2. Case Presentation

A 50-year-old male patient with no significant background history presented to the Accident and Emergency (A&E) unit complaining of a severe headache associated with recalcitrant nausea and vomiting. The headaches were progressive over several months. There was no other history of chronic medication/surgical operations or family history. Clinical tests that are performed are to assess orientation (GCS), mini-mental exam, eye reflexes to light stimuli. A lumbar puncture is not routinely done in the case of SOL (Space occupying lesions).

Figure A. W image demonstrates a left frontotemporal-insular mass with peripheral irregular solid components and central necrotic components. There is subfalcine herniation.

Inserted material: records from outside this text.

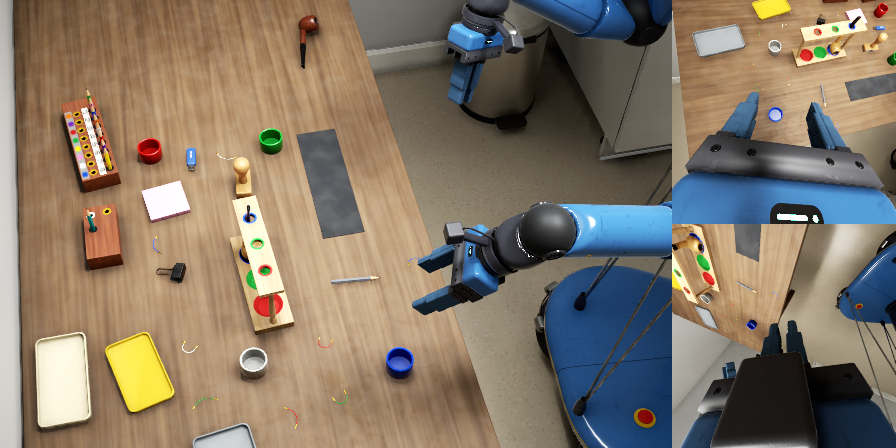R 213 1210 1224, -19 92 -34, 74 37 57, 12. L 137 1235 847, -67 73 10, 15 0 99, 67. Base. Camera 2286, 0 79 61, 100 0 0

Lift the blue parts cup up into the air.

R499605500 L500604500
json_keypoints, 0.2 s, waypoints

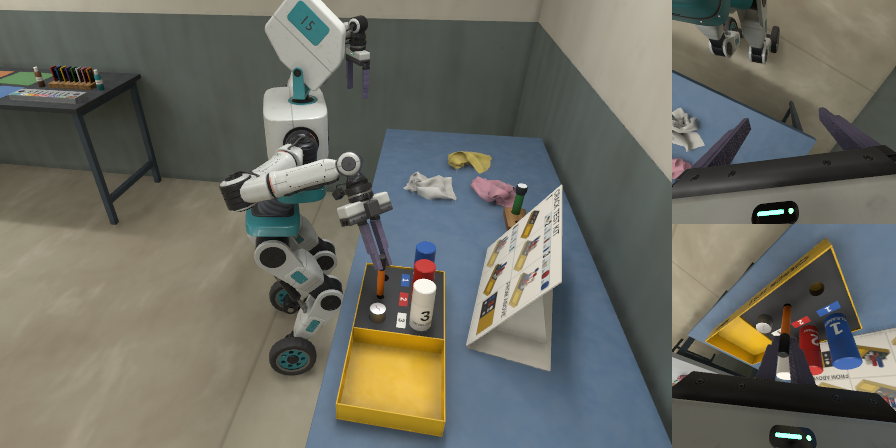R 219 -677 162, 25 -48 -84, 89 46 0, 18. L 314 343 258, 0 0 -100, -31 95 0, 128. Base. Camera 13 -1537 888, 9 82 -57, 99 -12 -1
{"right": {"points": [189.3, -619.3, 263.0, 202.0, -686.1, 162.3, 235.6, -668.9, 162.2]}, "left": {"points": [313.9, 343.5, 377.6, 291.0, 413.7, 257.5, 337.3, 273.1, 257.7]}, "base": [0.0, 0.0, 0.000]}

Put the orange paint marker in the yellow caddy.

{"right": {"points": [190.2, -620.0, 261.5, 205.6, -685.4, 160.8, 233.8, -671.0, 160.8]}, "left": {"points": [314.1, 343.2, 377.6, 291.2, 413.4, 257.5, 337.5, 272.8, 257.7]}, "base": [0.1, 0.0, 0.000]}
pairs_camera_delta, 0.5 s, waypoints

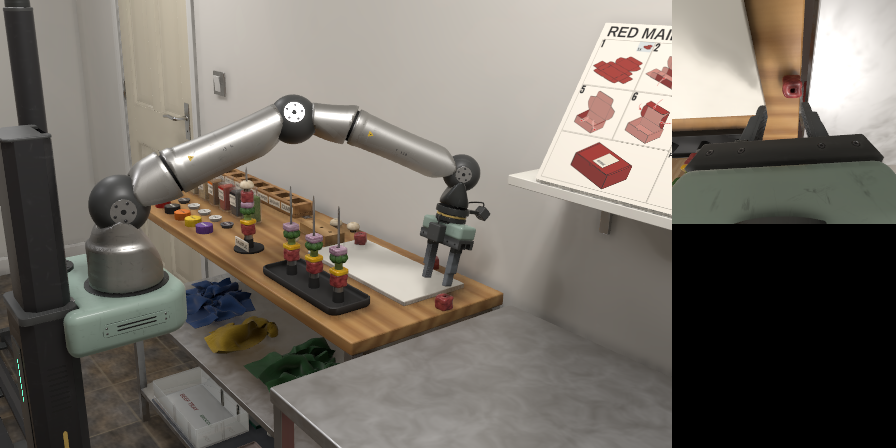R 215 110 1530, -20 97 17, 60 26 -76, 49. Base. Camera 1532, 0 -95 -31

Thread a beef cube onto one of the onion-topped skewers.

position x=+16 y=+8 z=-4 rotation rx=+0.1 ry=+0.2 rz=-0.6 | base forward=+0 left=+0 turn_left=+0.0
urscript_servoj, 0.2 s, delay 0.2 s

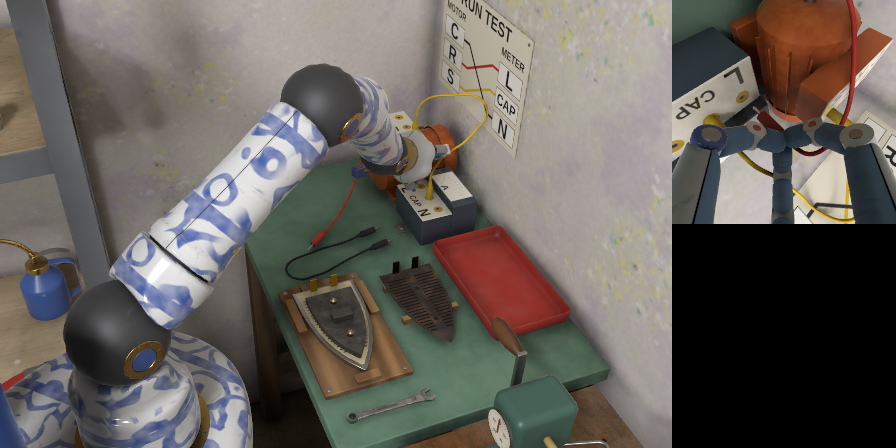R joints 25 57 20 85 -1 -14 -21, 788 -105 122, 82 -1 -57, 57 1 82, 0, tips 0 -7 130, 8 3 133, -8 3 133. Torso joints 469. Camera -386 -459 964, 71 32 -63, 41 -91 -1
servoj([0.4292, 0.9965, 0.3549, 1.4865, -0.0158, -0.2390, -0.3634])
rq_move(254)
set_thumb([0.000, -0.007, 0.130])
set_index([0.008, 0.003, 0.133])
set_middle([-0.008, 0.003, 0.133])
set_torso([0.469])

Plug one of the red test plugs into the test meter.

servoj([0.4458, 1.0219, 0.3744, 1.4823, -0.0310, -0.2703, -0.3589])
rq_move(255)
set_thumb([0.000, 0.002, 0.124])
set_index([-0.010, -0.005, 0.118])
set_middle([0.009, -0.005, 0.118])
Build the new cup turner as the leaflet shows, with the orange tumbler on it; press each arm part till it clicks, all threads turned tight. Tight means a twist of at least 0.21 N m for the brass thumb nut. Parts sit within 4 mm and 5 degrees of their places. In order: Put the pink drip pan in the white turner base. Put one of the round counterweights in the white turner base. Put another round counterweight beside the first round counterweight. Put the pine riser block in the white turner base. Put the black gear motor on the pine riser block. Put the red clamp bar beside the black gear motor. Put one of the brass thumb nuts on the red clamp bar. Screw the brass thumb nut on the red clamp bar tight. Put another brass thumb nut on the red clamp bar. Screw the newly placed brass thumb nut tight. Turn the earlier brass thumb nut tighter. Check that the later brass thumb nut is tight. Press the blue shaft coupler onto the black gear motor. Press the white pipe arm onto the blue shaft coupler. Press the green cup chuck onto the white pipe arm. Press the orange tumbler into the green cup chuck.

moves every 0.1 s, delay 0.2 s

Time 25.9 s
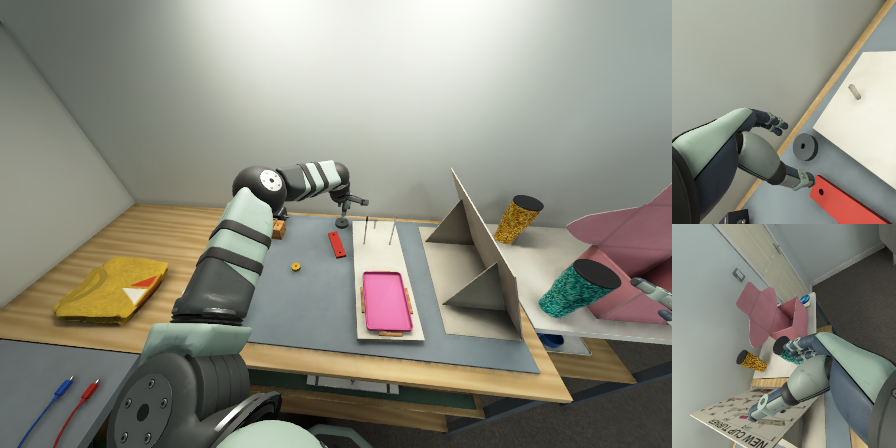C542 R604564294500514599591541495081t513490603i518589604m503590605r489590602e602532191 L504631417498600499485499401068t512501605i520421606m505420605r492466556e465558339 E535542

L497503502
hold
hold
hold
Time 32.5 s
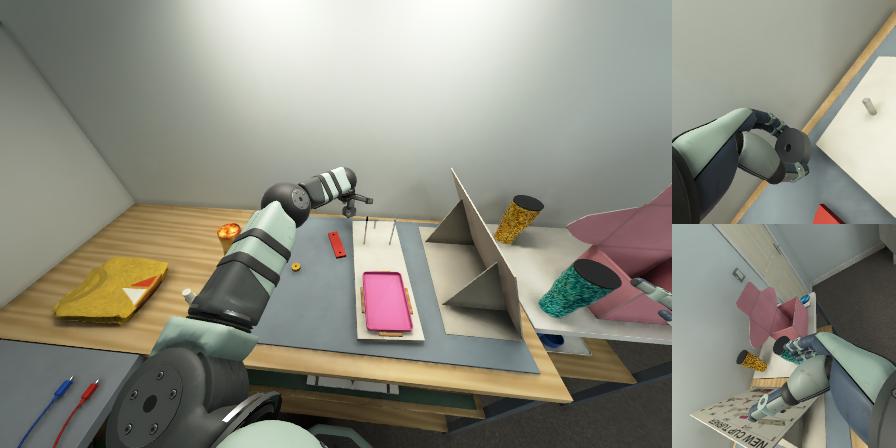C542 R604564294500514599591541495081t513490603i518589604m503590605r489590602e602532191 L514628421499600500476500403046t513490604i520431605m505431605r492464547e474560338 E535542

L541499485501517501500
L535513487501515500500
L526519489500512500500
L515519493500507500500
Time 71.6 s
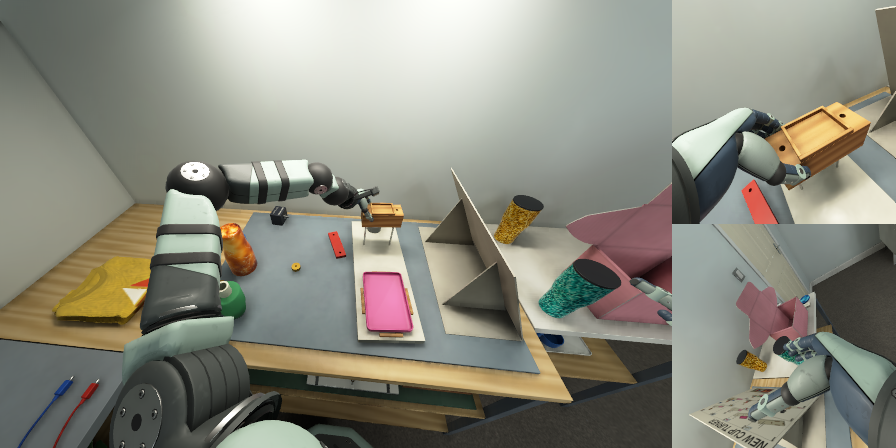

Figure B. W image acquired 7 days postoperatively demonstrates subtotal resection with residual peripheral solid components. The central necrotic component is smaller, with reduction in mass effect.

Figure C & D. W image before (top image) and after contrast enhancement (bottom image), acquired 7 days postoperatively. Intrinsic T1 hyperintensity within the resection cavity is related to haemostatic agent and haemorrhage on the nonenhanced image, with peripheral enhancement after contrast administration. The presence of residual enhancing tumour is confounded by the resection cavity intrinsic hyperintensity, and the acquisition beyond the recommended early postoperative window, which adds postoperative reactive enhancement.

Images A and B. H&E staining of the excisional biopsy elcetromicrograph images demonstrating the typical. A – Glioma cells spreading through normal cells. B- Glioma cells infiltrating the blood vessels i.e., endothelio-vascular proliferation.

Figure C & D. Ga-RGD PET/CT and PET only axial image demonstrating ⁶⁸Ga-RGD avidity on the left parieto-temporal area i.e., recurrence.

3. Discussion

Pseudo-progression (PsP) and radionecrosis (RN) are a known disadvantage of Magnetic Resonance Imaging technique when evaluating patients post-operatively and it has been also understood that MRI is not perfect. [13,14] Gliomas are heterogeneous and remain recalcitrant to conventional best care and are fatal; i.e., even post-resect, recurrence is almost a certainty.

This case succinctly demonstrates that the angiogenic pathway in gliomas can be detected with RGD PET therefore serving as an important complimentary marker to MRI. Whilst integrins are heterodimeric, they can be uniquely be labelled with a radioactive metal i.e., ⁶⁸Gallium which has a half-life of 68 minutes proving to be ideal in the clinical scenario. [15,16,17]

Katsanos et al [14] managed to highlight that Magnetic Resonance Spectroscopy (MRS) and ⁶⁸Ga-RGD PET can be utilized successfully in order to give more data that will be relevant clinically and complimentary in the evaluation of gliomagenesis.

4. Conclusions

When assessing patients with Glioma (LGG to HGG) it may be beneficial to perform a ⁶⁸Ga-RGD PET in conjunction with MRI. Since molecular aberrations in gliomas trigger the angiogenic switch/pathway, integrin imaging may give additional information that may influence management.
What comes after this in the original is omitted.